Finalement j'ai l'impression que Réchauffement des esprits est assez symptomatique d'un mal qui ronge nos sociétés modernes : les têtes pensantes, celles et ceux qui se considèrent comme les détenteurs de la connaissance (ou pire, de la vérité), essayent tant bien que mal de s'attaquer aux symptômes de la maladie, mais pas à ses racines. Ils ne voient pas (ou plus) que les dérives actuelles sont la conséquence logique d'un monde capitaliste/darwiniste/individualiste/consumériste où les entreprises en quête de profits exponentiels trouveront toujours des moyens ingénieux pour contourner les règles, s'en absoudre même, et continueront à abêtir et à asservir le plus d'individus possible. On remarquera d'ailleurs les réponses fades, lisses, et sans saveur, de compagnies comme Netflix ou Disney, qui aseptisent le monde pour répondre aux critères définis par les institutions. En voulant déresponsabiliser les individus, en en ayant fait de simples consommateurs égotiques, en restreignant sans cesse le cadre d'expression, je crois que nos décideurs ne font que dépeindre de mieux en mieux l'image du serpent qui se mord la queue. Dommage également de ne pas voir plus de place accordée dans ce livre aux nouveaux canaux d'informations indépendants (Elucid, Thinkerview, Blast, etc) plutôt que de se focaliser sur les organes de presse classiques, même s'il faut bien concéder à l'auteure qu'elle met en garde contre la concentration trop forte des journaux et des médias de l'information aux mains d'oligarques/milliardaires qui influencent indéniablement le contenu de l'information ou du divertissement proposés.

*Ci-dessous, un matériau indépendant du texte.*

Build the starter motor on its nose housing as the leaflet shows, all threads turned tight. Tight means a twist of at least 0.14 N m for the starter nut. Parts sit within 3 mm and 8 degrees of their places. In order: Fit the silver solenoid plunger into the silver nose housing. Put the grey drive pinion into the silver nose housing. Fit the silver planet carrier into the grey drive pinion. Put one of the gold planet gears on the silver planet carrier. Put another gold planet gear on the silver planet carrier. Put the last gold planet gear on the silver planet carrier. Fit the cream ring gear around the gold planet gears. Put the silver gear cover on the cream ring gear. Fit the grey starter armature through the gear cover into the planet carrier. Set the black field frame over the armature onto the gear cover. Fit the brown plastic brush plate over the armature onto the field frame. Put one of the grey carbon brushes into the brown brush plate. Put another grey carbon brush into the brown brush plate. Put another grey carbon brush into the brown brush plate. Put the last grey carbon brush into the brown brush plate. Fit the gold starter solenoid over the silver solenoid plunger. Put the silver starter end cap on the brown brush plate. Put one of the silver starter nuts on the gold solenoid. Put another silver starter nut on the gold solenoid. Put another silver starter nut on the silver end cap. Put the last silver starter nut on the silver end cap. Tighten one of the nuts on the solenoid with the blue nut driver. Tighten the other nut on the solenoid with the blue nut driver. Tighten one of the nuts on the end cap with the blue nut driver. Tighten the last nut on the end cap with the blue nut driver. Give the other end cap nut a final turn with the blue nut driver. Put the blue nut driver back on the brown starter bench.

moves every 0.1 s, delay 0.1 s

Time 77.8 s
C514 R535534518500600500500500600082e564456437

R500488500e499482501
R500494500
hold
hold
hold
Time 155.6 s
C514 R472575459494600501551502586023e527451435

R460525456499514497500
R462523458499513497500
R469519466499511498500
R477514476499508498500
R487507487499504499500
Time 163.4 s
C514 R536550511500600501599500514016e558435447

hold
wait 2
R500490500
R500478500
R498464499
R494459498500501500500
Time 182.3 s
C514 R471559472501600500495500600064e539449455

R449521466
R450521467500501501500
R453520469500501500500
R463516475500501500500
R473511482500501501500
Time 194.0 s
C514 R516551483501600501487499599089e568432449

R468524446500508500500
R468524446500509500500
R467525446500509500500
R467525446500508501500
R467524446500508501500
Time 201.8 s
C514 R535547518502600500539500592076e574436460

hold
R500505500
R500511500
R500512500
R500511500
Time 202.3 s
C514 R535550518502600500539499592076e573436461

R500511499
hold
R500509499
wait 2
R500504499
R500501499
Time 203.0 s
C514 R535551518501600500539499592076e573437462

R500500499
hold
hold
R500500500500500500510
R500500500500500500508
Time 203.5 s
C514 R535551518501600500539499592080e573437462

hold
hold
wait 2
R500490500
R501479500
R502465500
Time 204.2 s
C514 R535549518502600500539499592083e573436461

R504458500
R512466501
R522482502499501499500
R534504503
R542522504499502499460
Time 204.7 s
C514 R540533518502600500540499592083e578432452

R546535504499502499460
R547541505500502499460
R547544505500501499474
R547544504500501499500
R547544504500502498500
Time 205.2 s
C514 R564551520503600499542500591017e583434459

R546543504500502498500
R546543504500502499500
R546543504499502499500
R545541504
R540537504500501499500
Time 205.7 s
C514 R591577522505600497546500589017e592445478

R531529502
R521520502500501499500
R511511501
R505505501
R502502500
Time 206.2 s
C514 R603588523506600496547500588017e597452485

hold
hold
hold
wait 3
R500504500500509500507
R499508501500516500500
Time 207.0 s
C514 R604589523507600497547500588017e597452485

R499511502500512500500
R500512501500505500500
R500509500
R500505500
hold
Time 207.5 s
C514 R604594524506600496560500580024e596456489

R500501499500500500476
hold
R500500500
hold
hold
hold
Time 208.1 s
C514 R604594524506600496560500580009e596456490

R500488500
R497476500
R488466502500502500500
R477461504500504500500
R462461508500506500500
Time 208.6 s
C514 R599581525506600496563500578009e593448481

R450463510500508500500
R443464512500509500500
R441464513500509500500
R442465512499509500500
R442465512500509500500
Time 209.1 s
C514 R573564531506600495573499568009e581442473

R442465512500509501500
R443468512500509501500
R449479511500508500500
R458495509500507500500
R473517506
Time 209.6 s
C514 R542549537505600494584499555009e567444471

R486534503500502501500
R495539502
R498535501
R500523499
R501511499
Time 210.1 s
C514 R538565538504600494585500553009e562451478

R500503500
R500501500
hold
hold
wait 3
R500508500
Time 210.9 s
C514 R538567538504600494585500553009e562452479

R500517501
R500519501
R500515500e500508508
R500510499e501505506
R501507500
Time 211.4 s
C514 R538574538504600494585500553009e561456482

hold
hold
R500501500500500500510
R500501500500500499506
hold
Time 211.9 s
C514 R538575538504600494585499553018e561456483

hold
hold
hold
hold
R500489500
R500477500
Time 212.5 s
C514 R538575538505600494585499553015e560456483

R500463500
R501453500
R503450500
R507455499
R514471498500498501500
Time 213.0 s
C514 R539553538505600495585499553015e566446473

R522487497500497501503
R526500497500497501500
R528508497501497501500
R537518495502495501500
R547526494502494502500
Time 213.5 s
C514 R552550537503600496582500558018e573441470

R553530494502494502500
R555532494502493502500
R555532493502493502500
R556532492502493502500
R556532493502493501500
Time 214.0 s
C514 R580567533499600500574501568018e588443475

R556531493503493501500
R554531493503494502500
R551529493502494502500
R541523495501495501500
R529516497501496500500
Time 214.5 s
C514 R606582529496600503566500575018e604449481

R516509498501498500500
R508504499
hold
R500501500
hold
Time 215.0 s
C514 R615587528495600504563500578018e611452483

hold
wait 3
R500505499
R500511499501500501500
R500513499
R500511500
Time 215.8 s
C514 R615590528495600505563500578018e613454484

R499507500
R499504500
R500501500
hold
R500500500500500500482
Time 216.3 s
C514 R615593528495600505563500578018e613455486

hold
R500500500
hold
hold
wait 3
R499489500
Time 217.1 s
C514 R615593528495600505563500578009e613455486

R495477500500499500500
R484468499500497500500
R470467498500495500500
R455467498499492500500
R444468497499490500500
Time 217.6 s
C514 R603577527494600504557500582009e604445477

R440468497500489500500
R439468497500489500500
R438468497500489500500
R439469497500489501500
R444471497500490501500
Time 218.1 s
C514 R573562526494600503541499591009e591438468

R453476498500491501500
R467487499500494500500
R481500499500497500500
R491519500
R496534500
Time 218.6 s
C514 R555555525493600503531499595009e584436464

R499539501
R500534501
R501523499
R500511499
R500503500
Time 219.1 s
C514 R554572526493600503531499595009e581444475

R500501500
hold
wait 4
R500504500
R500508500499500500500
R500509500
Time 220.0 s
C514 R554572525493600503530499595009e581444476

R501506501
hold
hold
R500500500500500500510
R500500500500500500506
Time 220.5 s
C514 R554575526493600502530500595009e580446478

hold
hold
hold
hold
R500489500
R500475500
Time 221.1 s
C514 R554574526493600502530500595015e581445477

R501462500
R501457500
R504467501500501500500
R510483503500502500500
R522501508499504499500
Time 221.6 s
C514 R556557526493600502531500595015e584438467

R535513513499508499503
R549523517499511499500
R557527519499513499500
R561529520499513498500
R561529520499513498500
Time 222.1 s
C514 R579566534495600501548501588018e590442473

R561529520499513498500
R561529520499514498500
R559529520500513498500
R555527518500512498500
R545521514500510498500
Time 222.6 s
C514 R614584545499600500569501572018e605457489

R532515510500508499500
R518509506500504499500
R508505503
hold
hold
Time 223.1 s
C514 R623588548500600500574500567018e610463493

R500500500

Voilà pour mon retour sur Réchauffement des esprits, par
Pascale Thumerelle. Je suis très mitigé, c'est mi-figue mi-raisin à mes yeux. Pas inintéressant mais son contenu me semble dépassé à bien des égards, même si certains postulats de départ sont justes et bien présentés. Cela me fait même un petit peu peur au final, car j'ai l'impression que nous avançons dans un monde où l'on va continuer de déresponsabiliser les parents, où l'on va continuer d'amoindrir les capacités cognitives des individus (et donc leur esprit critique), où l'on va continuer de mettre à mal la tradition au profit de la bien-pensance, où l'on va continuer de poser des sparadraps sur une hémorragie qui pourrait devenir fatale. Voilà pourquoi j'ai écrit que l'enfer est pavé de bonnes intentions : à trop vouloir faire le Bien, on finit parfois par faire le Mal sans même s'en rendre compte.
Merci à Babelio et à
Actes Sud de m'avoir fait parvenir un exemplaire de cet ouvrage à la suite d'une Masse Critique.